An article recently published in LUX reflects on the role of lighting design in Building Information Modelling (BIM), which is evolving past a 3D construction modeling system to include all services, including lighting. This opens the possibility for BIM to become a new collaborative tool for design teams.
Typically, the lighting design for a building only comes along once the building design is ‘frozen’; everyone has agreed where the walls and the ceiling are going and – if we’re lucky – where all the furniture will be placed. At this point it’s possible for the lighting designer, who might be a manufacturer, to produce the layouts and the supporting performance data. It is the system that we all understand and we know the drawbacks to it.
But that traditional approach brings its own problems.

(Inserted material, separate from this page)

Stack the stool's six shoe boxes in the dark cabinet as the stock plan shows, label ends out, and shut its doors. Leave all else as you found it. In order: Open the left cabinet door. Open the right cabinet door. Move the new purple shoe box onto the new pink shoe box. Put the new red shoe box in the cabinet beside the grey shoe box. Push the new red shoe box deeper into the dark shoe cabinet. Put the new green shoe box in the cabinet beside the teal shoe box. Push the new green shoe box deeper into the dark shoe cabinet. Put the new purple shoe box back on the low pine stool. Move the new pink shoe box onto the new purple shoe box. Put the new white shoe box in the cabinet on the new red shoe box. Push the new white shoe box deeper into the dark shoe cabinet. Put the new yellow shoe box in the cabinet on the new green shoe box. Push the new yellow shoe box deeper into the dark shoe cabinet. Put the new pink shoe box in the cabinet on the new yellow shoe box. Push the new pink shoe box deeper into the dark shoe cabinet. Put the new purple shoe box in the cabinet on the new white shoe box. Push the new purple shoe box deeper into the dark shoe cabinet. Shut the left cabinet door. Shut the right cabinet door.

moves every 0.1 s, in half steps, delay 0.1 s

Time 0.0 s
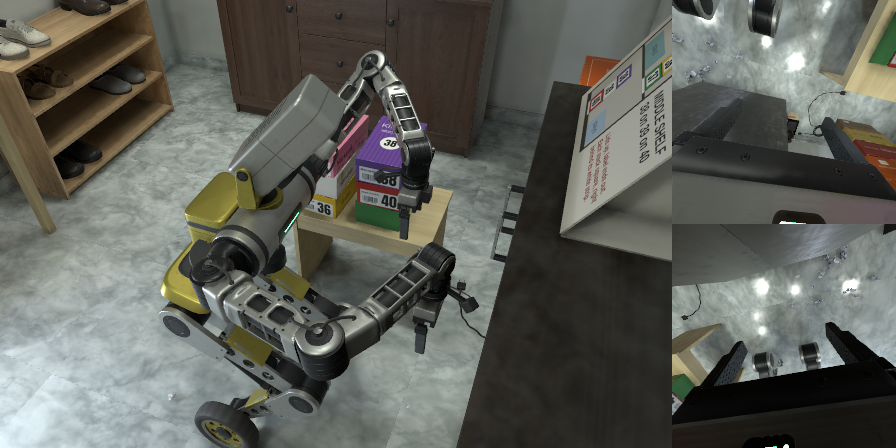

A ‘frozen’ scheme can be unfrozen at any point, requiring a late re-visit to the scheme; manufacturers often find that they’re just one among a number of other manufacturers, with no guarantee that all of the time taken in developing the scheme will result in an order; worst of all, a successful scheme, costed and approved, can still be lost due to ‘value engineering’.
The BIM approach will be different. The higher level of engagement required by the members of the project team will create an inherent flexibility within the process. This will make design changes more organic to the process. The productivity benefit comes from directly supporting design development – a far cry from the phonecall that would once inform designers of major changes.